BigQuery
Introduction
Faraday easily integrates with Google BigQuery, enabling you to embed AI-powered predictive analytics anywhere else in your stack. Discover your brand's bespoke personas, score your customers for churn risk, find repeat purchasers, and more, enabling you to confidently engage the right customers, at the right time, with personalized, relevant content. The best part? No code—and no PhD—required.
Getting started
Make sure you have a Faraday account (signup is free!) and that it's not in test mode.
Prerequisites
You'll need the following details to create your connection to BigQuery:
- Dataset name required
- Project ID required
Connection
Setting up your connection
First, you'll need to grant Faraday access to BigQuery.

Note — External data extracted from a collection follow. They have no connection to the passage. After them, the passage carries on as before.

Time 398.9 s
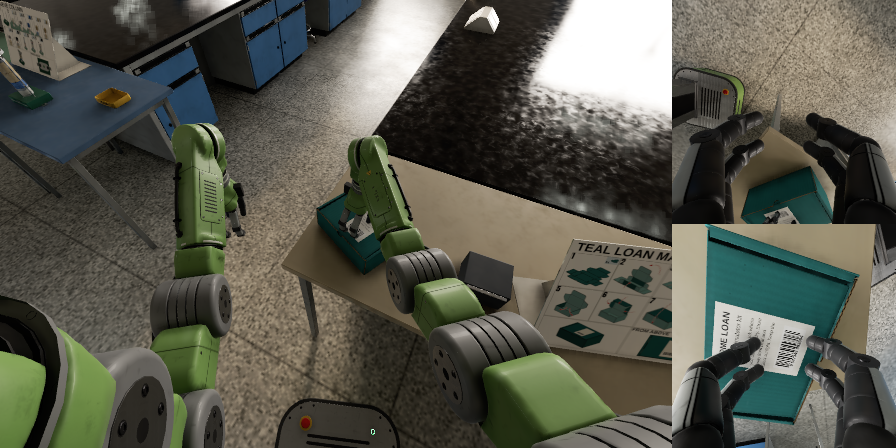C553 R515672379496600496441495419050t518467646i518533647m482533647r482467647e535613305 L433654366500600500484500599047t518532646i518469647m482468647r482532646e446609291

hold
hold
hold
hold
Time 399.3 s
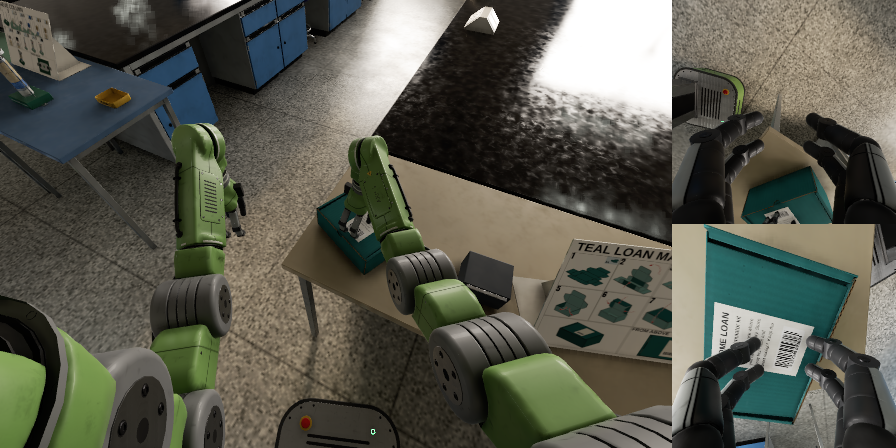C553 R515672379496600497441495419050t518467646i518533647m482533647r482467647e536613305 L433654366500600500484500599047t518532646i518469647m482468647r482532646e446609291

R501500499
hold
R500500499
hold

BigQuery is a serverless data warehouse. Access is shared using Google Cloud IAM permissions. We suggest that you create a Faraday-only dataset to both send and receive data. Within this dataset, Faraday would have full read and write access. Alternatively, you can give Faraday access to certain tables in a shared dataset.
Which IAM account (or both) depends on use of Targets and/or Datasets:
- Datasets:
faraday-incoming@production-237317.iam.gserviceaccount.com
- Targets:
faraday-outgoing@production-237317.iam.gserviceaccount.com
- Give service account
BigQuery Job User
at the Project level - Give service account
BigQuery Data Owner
at the Dataset level
Faraday suggests that you use an unguessable string somewhere in the path to your data. This avoids what is called the Confused deputy problem
For example, instead of naming an S3 bucket s3://faraday-acme/
,
name it s3://faraday-acme-pwiiprz162ez
. This guarantees that
malicious actors cannot guess the name and request that Faraday import data
from it into their account. The same logic applies to any path that is used to
locate data.
Creating your connection
Now you can connect Faraday to BigQuery.
Wait briefly while Faraday establishes your connection. It shouldn't take long.
Your new connection is now ready to use!